Анна Ромм - Марк Твен
Пришелец из XIX в., Янки в своей деятельности прямо ориентируется на опыт французской революции, послуживший отправной точкой для всей истории его столетия (а в значительной степени и его страны).
История преподает Янки, а заодно и Марку Твену, жестокий урок, в чем-то сходный с тем, какой был преподан ею людям 1793 г. Рационалистическая мысль, замешанная на дрожжах Просвещения, наталкивается на существование законов истории. Они-то и оказываются незримой преградой, стоящей на пути освободительных порывов Хэнка Моргана. Тщетно пытается писатель объяснить причину постигшей его героя катастрофы. В рамках его философии истории для нее нет объяснений. Ведь для того, чтобы разгадать эту трагическую тайну, нужно понимать, что «общество… не может ни перескочить через естественные фазы развития, ни отменить последние декретами», ибо в его власти только «сократить и смягчить муки родов»[90].

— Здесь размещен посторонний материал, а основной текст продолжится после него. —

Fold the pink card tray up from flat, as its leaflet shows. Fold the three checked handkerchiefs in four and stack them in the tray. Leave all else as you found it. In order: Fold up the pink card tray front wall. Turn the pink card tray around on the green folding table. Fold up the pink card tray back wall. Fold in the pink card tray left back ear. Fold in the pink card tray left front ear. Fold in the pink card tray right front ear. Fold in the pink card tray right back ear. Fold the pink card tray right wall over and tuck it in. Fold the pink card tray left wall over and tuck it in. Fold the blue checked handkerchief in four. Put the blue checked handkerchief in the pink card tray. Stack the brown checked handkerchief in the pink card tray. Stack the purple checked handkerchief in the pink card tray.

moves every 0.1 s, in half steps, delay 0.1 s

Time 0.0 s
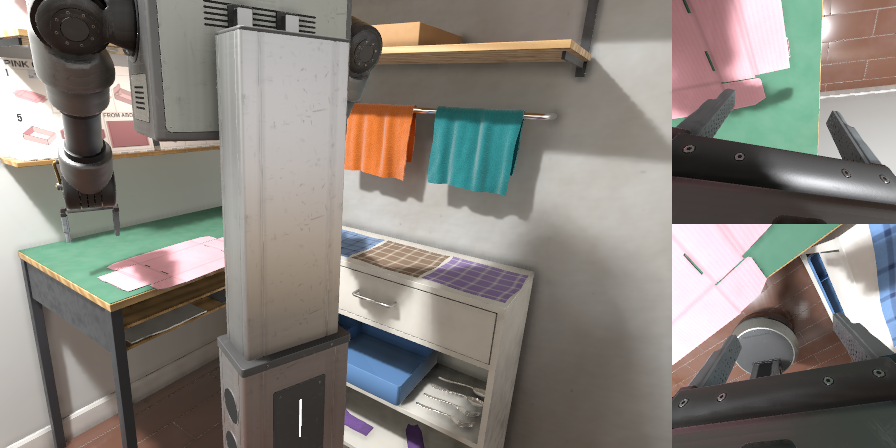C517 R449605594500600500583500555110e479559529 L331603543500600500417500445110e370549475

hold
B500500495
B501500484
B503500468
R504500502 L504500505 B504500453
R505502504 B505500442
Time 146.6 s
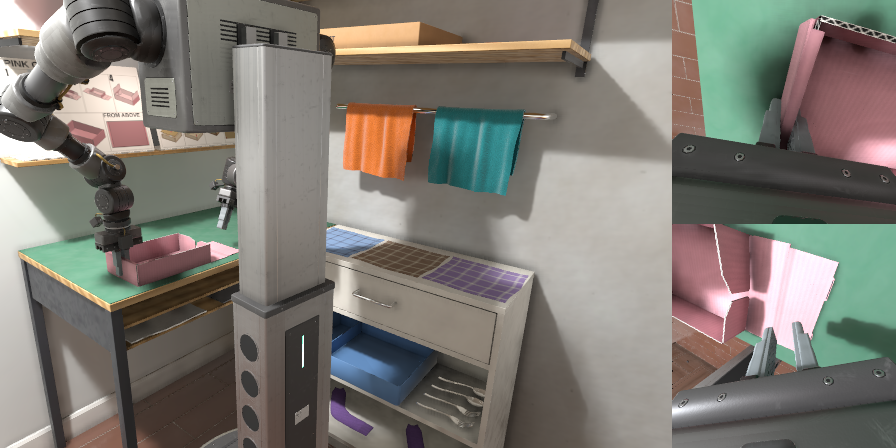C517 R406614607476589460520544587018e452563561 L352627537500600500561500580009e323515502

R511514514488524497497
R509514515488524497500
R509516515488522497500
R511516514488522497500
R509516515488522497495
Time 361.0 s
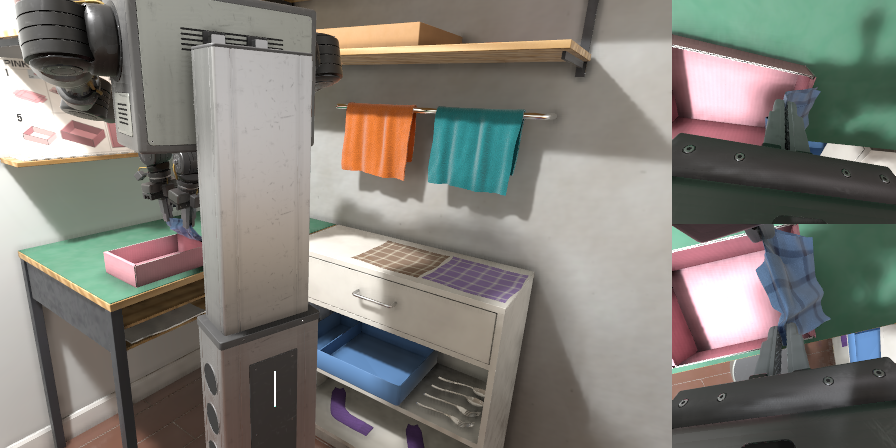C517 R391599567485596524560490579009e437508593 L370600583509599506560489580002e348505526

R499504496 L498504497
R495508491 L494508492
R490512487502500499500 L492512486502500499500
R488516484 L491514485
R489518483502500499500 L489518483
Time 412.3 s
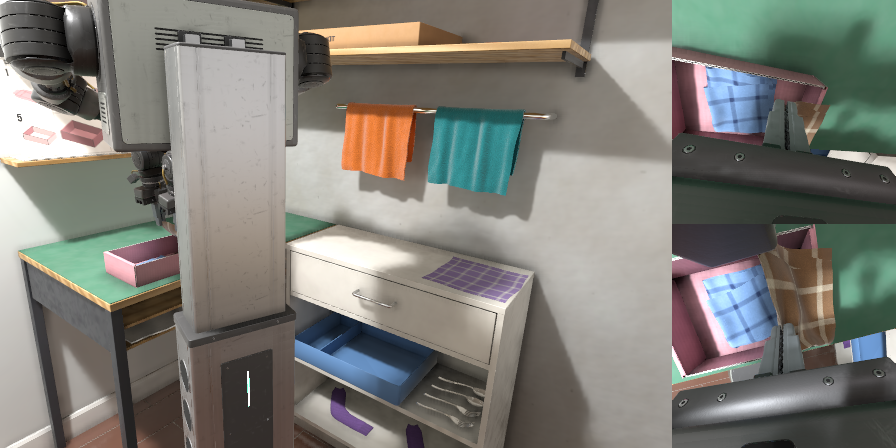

Антропоцентрическому просветительскому сознанию с его верой в беспредельное могущество разума как единственного двигателя прогресса эта истина недоступна. Поэтому единственный источник трагических неудач Янки Твен находит в незрелости народного сознания. «Сердца дали трещину!» — с горечью констатирует Хозяин, убедившись, что порабощенные церковью рабы не смеют ополчиться против ее зловещей власти. Но при всей убедительности такой мотивировки она проясняет лишь одну из сторон конкретной социально-исторической ситуации. Ведь всей логикой своего романа Твен показывает, что даже удавшаяся буржуазная революция не положила конец господству социального зла, а лишь видоизменила его внешние формы. Революционные потрясения 1770-х годов сделали США республикой, но отношения социального неравенства сохранились, и правит страной не рабочий из штата Коннектикут, а лицемерный стяжатель — Эндрью Ленгдон.
Трагедия Янки кроме социального имеет еще и этот метафизический смысл. Герой Твена выпадает из исторического времени, и для него не находится места ни в одной из эпох. Опыт, приобретенный им, ввергает его в состояние внутренней неприкаянности и глубокого одиночества.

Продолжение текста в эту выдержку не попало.